Though being surprisingly simple, this mechanism allows defining syntax of modern programming languages (in a form of BNF notation that is equivalent to context-free grammars) and is still used as a lingua franca when describing syntax.

Soon after context-free grammars had been introduced, it became apparent that their expressive power is limited. In 1962, Floyd has shown that Algol is not a context-free language and thus cannot be defined by a context-free grammar. Floyd considered the following Algol program, in which the only identifier is symbol x repeated n times.

For this program to be valid, number n should be the same in all its three occurrences.
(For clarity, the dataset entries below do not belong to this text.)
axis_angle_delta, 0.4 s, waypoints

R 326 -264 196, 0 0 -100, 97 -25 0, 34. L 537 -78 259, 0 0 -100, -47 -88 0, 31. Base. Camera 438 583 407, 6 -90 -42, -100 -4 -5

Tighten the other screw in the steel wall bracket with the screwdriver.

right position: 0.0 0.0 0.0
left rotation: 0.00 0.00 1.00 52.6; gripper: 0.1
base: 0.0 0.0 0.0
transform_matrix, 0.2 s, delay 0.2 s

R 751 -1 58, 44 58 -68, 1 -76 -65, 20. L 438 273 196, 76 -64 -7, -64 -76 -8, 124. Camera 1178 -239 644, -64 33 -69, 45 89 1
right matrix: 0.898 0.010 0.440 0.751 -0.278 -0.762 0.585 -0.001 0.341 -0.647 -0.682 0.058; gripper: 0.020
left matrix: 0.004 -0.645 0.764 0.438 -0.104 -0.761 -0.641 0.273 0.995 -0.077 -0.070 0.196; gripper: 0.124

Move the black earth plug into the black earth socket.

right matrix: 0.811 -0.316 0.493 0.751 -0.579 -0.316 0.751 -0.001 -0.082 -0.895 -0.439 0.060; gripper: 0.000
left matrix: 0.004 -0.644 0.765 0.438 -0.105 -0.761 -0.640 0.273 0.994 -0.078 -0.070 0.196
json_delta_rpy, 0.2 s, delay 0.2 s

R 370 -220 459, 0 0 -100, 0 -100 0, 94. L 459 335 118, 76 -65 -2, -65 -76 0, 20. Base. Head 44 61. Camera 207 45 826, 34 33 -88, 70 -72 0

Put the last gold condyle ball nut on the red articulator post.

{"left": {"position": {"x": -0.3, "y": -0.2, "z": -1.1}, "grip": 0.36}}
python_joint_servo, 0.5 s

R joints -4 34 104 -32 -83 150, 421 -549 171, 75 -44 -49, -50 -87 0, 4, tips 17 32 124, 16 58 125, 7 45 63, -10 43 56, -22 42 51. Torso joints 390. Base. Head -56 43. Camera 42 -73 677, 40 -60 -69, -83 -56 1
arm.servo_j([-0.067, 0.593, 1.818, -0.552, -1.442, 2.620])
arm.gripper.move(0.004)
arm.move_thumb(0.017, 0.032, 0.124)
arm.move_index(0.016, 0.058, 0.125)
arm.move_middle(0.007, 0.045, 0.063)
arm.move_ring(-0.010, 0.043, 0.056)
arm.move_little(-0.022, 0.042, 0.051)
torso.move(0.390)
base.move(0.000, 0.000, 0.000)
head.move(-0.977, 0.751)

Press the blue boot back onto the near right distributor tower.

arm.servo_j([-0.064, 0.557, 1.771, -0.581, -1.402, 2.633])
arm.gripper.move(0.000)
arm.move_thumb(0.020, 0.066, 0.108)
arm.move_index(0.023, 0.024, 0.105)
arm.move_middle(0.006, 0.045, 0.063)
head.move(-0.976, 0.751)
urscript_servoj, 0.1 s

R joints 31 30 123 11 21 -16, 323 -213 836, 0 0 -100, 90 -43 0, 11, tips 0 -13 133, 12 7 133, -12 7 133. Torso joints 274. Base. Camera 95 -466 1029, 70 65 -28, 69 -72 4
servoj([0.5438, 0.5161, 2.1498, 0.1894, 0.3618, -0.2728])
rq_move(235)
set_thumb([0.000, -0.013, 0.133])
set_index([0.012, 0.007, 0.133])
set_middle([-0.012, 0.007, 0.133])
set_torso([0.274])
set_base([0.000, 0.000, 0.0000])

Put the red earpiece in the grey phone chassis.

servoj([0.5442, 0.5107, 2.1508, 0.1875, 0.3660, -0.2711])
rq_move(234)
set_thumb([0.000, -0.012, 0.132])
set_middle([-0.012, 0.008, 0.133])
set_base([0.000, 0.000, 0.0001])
Under certain encoding, such programs can be represented as strings of the form a...a b...b c...c , where symbols a , b and c occur the same number of times (for example, aabbccis fine, but aabbbccc is not because b and c occur three times, whereas a only occurs twice). These strings form a well-known non-context-free language.

Nevertheless, context-free grammars are capable of defining the structure of such programs: indeed, as required by Algol’s syntax:

statements are separated by semicolons,
there is an identifier in the left-hand side of the assignment operator,
sequence of statements is frame with correctly spelled keywords begin — end, and so on.

Below is an example of a program that satisfies all these conditions and will be considered correct despite containing undeclared identifiers.

begin 
   real x;
   xx := xxx;
end

Context-free grammars define structural syntax of languages, but cannot express any facts about their static semantics (what is called context conditions). It is impossible to specify in a context-free grammar that every identifier should be declared before use, or that the number of formal parameters and actual arguments in a function call should agree.

Context-sensitive grammars (initially proposed by Chomsky to describe syntax of natural languages) are powerful enough to define these conditions, but they are equivalent to a special class of Turing machines, which means that no efficient parsing algorithm exists for them.

A LEGO implementation of a Turing machine. Image credit: https://filmfreeway.com/legoturingmachine

Subsequent research was done in two main directions:

to embed “checking actions” into rules of a context-free grammar,
to come up with an entirely new grammatical model.

The first approach led to attribute grammars and syntax-directed translation. In a grammar, every rule is associated with semantic actions, which, for example, may use symbol tables to look up whether a certain variable has been previously declared.

VariableDeclaration ::=
   "var" ident  {symbolTable.safeAdd($1);}  ";"

In this example, method safeAdd could check whether an identifier with the same name has been declared (the name of the “current” identifier is referred to by $1), and, if so, raise an exception. Otherwise, the new identifier is added to the symbol table. Such essentially ad hoc techniques are still used in industry-level compiler compilers.

Example of semantic actions (code within curly braces) in **lex** and **yacc**. Image credit: https://github.com/faustinoaq/vscode-lex-flex-yacc-bison

The other direction of research was to develop a reasonable (that is, efficiently parsable) model, which would be able to specify the desired context conditions. Of many such attempts, two-level grammars by van Wijngaarden received some attention: they were used to formally specify syntax and static semantics of Algol 68. Unfortunately, two-level grammars soon turned out to be Turing-complete: this makes impossible any practical parsing algorithms for them.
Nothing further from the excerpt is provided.